What Buchanan managed to do in the ’90s, McConnell wrote, was to create “almost single-handedly a counterpoint to an establishment conservatism that was not conserving anything.”
Even many of those who are the epitome of that establishment conservatism recognized the impact of Pat Buchanan in their commentaries, written upon the announcement of his retirement. National Review’s Michael Brendan Dougherty wrote of Buchanan, “He’ll be remembered as one of the most consequential conservative voices of the past 50 years.”
Writing in The New York Times, Nicole Hemmer commented that Buchanan knew that “the greatest vacuum in American politics is to the right of Ronald Reagan.” Hemmer recalled Buchanan’s campaigns for president in the 1990s (against President George H.W. Bush, Senator Robert Dole, and Texas Governor George W. Bush), in which Buchanan raised issues that few seemed all that interested in at the time.
“I am calling attention to a national disgrace,” Buchanan told a crowd of supporters on the nation’s southern border in 1992. That “disgrace” was the failure of the national government to protect the borders of the United States. As Hemmer noted, he called for a “Buchanan fence” to block migration from the south.

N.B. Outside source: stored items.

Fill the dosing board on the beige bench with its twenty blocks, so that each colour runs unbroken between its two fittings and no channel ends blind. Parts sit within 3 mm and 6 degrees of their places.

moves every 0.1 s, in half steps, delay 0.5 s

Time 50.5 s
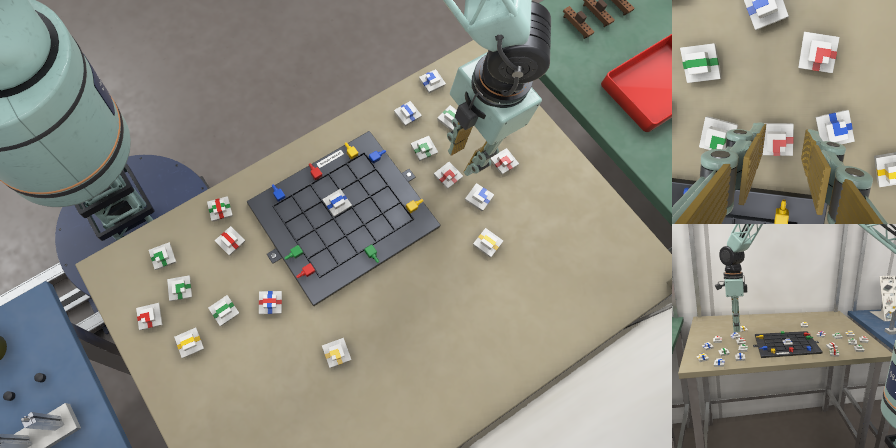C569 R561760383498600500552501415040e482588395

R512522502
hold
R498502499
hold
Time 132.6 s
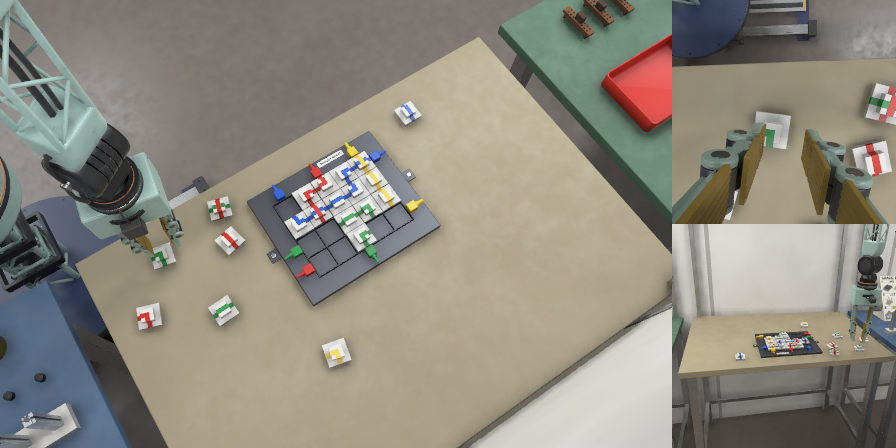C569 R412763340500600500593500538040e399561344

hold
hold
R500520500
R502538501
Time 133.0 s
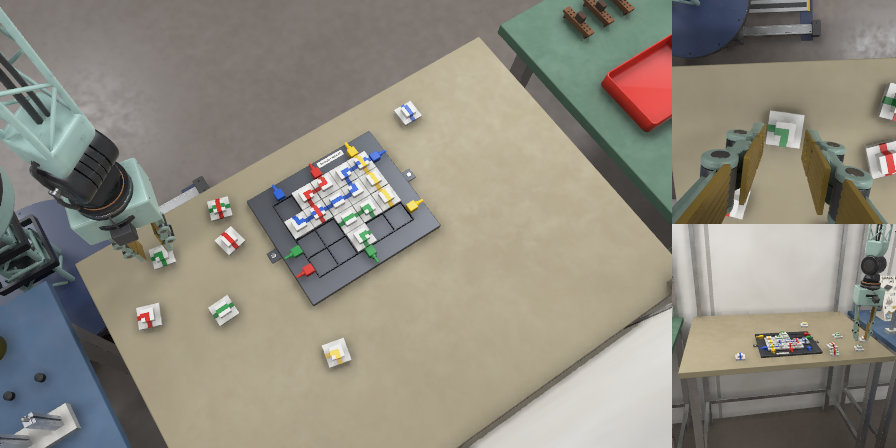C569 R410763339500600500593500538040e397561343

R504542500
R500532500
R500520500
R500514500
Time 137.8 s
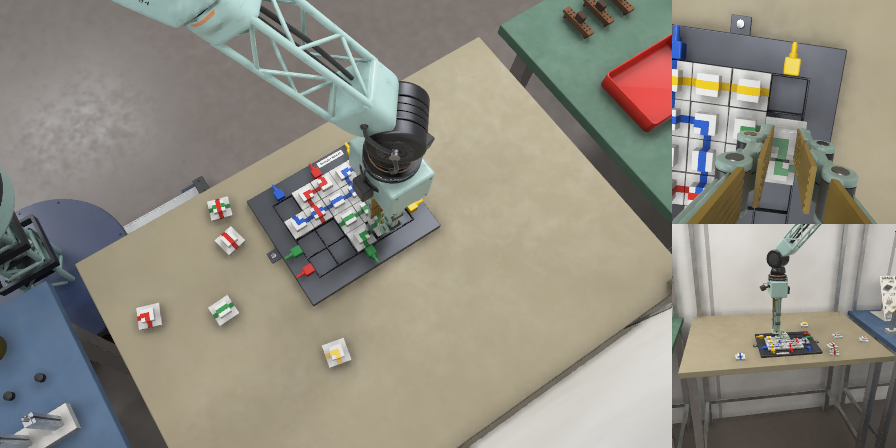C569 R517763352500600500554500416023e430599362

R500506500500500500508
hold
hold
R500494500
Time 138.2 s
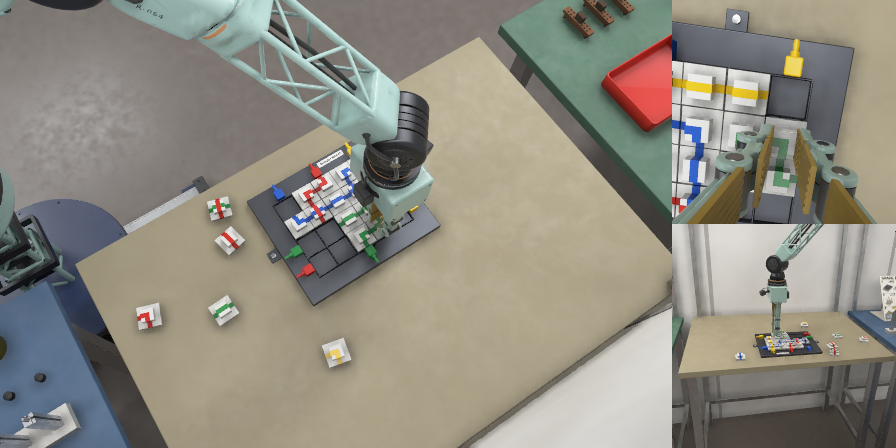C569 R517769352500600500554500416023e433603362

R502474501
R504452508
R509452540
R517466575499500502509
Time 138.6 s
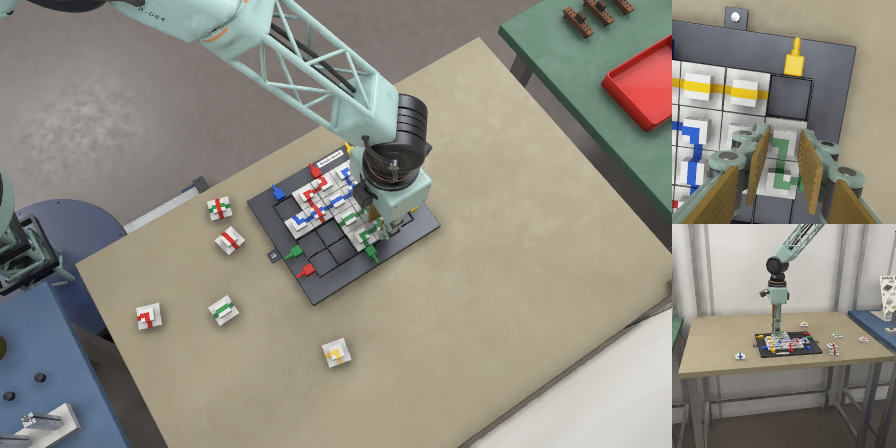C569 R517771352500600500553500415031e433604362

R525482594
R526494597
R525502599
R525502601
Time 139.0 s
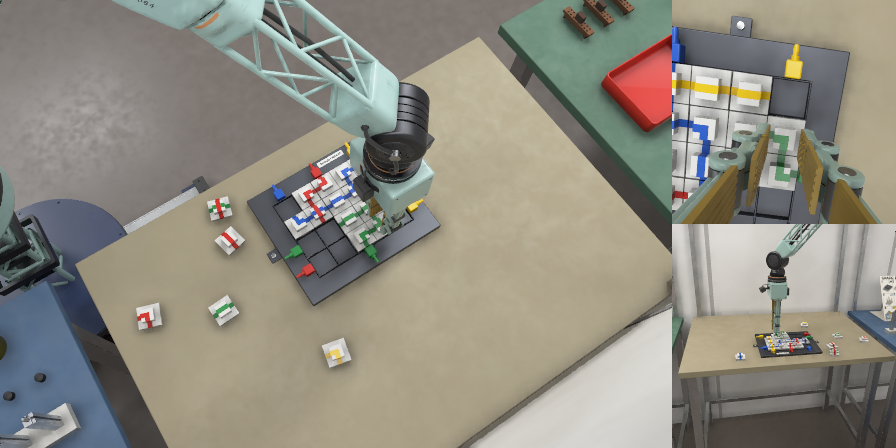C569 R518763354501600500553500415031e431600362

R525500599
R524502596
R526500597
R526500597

She credited — or blamed — Buchanan for the election of Donald Trump in 2016, and certainly Trump’s themes of “America First” were little different from the themes trumpeted by Buchanan years earlier: opposition to the globalism that was promoting so-called free trade and military adventurism around the world.
The Intelligencer was even more critical, arguing that Pat “pursued a variety of extremist opinions,” adding that “now that Buchanan has put down his pen as a writer after just over 60 years of scribbling, it’s a good time to recognize his evil influence and unholy prescience.”

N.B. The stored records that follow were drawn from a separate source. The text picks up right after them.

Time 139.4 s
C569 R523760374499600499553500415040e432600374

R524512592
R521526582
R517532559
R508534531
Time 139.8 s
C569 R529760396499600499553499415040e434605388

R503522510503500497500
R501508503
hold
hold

And what was this supposed evil influence? “From the very beginning, Buchanan incessantly supported the idea Republicans should repudiate not just the moderate GOP of the Dewey-Eisenhower-Rockefeller era but the entire post-World War II bipartisan legacy of mild liberal internationalism at home and abroad.”
“We must not trade in our sovereignty for a cushioned seat at the head table of anyone’s new world order,” Buchanan warned, adding that “our Western heritage is going to be handed down to future generations, not dumped onto some landfill called multiculturalism.” He insisted that we move toward “a new patriotism, where Americans begin to put the needs of American first.”

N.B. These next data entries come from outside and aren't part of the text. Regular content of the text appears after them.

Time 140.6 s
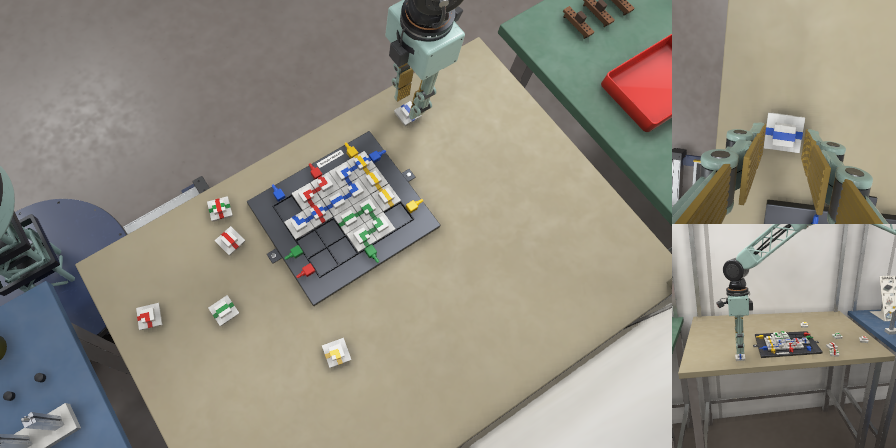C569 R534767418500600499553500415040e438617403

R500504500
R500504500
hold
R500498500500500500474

In 1992, the Union-Leader newspaper in New Hampshire, in an endorsement of Buchanan over incumbent Republican President George H.W. Bush in that state’s first-in-the-nation primary, the late publisher Nackey Loeb wrote, “He wants to protect Americans from a government that continues to increase our tax burdens and decrease our ability to manage our own affairs. He believes that America should be first and that it is the primary responsibility of the Presidency to see to it; and that we should remove ourselves from all foreign entanglements except for those that directly benefit the United States.”
It has been reported that the 84-year-old Patrick Buchanan is working on a final memoir. I for one am looking forward with great anticipation to reading it.
Since the 1980s, I have been the editor of The Oklahoma Constitution newspaper, and at an event honoring our paper, my partner Ron McWhirter and I were described by a state representative as the “William F. Buckleys of Oklahoma.” I thanked him for his kind words, but offered a mild correction.
We wanted to be known as the Pat Buchanans of Oklahoma. I would still wear such a title very proudly, but I am not sure there will ever be another Pat Buchanan.